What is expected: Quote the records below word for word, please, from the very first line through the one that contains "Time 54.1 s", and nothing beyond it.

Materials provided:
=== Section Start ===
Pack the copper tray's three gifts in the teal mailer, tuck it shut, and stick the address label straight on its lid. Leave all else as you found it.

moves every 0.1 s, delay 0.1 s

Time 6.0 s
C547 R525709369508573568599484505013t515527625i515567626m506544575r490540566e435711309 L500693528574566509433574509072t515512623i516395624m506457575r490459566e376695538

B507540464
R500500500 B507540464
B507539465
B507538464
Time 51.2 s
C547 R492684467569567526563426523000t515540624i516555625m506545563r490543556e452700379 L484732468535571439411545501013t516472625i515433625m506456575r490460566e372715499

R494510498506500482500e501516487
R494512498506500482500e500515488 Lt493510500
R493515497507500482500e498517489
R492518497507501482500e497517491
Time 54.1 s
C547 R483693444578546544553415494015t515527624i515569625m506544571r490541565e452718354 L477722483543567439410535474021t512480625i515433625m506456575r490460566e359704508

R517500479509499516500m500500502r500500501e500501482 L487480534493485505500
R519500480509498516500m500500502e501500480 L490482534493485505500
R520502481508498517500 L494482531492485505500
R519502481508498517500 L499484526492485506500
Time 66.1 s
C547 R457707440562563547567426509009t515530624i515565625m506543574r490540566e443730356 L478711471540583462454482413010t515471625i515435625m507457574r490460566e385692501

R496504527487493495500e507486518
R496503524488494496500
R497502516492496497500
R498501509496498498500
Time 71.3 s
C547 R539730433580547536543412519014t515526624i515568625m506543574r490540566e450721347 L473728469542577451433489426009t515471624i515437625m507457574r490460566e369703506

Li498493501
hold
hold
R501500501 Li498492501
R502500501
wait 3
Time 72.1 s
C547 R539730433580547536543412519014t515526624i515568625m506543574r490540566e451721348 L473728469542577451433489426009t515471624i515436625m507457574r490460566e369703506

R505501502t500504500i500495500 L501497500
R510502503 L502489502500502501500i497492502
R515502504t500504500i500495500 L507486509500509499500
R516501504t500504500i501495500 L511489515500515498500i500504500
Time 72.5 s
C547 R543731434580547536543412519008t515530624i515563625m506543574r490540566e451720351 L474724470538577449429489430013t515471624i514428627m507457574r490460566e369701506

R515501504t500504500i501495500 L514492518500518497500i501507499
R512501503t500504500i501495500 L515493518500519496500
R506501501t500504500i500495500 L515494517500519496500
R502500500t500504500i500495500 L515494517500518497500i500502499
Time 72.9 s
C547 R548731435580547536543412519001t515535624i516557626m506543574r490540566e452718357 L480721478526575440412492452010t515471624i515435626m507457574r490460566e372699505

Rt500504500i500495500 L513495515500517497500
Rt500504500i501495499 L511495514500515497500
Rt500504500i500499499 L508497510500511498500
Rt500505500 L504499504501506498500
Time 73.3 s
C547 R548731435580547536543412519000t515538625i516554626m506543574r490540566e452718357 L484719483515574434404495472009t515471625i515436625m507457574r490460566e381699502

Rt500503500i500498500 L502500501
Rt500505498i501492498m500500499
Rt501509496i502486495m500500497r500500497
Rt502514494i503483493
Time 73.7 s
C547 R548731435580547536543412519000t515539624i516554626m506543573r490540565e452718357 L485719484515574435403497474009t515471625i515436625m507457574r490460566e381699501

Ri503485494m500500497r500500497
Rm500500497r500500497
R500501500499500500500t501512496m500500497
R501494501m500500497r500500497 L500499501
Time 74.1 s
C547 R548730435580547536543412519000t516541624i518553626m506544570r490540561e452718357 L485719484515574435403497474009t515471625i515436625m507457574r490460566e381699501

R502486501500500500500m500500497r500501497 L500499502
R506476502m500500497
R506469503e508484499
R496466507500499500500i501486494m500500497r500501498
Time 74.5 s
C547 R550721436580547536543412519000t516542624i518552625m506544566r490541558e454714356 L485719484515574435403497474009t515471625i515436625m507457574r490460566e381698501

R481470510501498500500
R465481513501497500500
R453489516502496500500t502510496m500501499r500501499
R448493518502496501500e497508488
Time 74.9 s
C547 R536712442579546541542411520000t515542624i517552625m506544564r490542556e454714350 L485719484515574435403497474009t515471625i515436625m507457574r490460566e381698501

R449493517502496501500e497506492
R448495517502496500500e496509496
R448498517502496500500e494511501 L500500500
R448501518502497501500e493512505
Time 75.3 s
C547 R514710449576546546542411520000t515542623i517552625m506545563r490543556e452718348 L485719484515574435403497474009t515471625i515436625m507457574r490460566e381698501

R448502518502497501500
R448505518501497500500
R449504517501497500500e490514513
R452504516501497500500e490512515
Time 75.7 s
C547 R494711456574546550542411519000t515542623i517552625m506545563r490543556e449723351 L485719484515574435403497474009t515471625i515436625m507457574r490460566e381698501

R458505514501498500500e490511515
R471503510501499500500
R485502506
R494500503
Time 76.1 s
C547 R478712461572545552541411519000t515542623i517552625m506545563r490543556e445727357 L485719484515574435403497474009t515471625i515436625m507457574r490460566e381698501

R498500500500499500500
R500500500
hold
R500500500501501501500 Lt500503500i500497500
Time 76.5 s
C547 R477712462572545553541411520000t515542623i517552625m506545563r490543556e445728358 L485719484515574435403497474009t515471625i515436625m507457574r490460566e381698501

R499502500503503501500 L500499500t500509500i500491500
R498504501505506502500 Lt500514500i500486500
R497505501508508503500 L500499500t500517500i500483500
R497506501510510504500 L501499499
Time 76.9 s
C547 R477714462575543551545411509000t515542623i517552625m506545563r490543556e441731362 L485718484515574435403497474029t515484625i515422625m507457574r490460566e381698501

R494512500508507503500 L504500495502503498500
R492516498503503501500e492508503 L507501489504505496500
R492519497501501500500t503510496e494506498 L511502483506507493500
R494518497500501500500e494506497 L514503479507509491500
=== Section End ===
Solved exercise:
Pack the copper tray's three gifts in the teal mailer, tuck it shut, and stick the address label straight on its lid. Leave all else as you found it.

moves every 0.1 s, delay 0.1 s

Time 6.0 s
C547 R525709369508573568599484505013t515527625i515567626m506544575r490540566e435711309 L500693528574566509433574509072t515512623i516395624m506457575r490459566e376695538

B507540464
R500500500 B507540464
B507539465
B507538464
Time 51.2 s
C547 R492684467569567526563426523000t515540624i516555625m506545563r490543556e452700379 L484732468535571439411545501013t516472625i515433625m506456575r490460566e372715499

R494510498506500482500e501516487
R494512498506500482500e500515488 Lt493510500
R493515497507500482500e498517489
R492518497507501482500e497517491
Time 54.1 s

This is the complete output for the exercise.